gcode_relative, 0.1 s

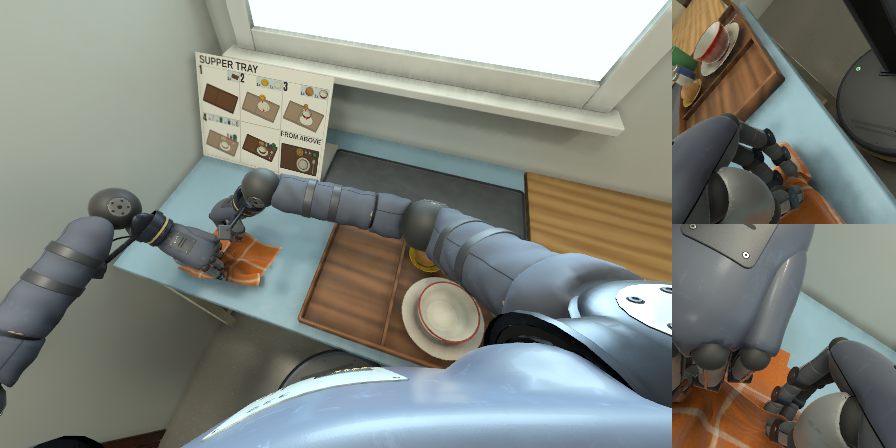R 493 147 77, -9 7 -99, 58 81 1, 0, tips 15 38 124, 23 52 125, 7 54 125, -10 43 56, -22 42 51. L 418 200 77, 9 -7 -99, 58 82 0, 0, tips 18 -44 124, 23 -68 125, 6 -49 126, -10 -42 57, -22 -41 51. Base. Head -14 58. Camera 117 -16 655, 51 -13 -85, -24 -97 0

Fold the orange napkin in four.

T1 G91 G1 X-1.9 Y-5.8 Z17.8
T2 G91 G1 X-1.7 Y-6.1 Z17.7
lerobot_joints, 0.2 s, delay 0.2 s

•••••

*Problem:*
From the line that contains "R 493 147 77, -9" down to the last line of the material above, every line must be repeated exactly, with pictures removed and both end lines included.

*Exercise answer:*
R 493 147 77, -9 7 -99, 58 81 1, 0, tips 15 38 124, 23 52 125, 7 54 125, -10 43 56, -22 42 51. L 418 200 77, 9 -7 -99, 58 82 0, 0, tips 18 -44 124, 23 -68 125, 6 -49 126, -10 -42 57, -22 -41 51. Base. Head -14 58. Camera 117 -16 655, 51 -13 -85, -24 -97 0

Fold the orange napkin in four.

T1 G91 G1 X-1.9 Y-5.8 Z17.8
T2 G91 G1 X-1.7 Y-6.1 Z17.7
lerobot_joints, 0.2 s, delay 0.2 s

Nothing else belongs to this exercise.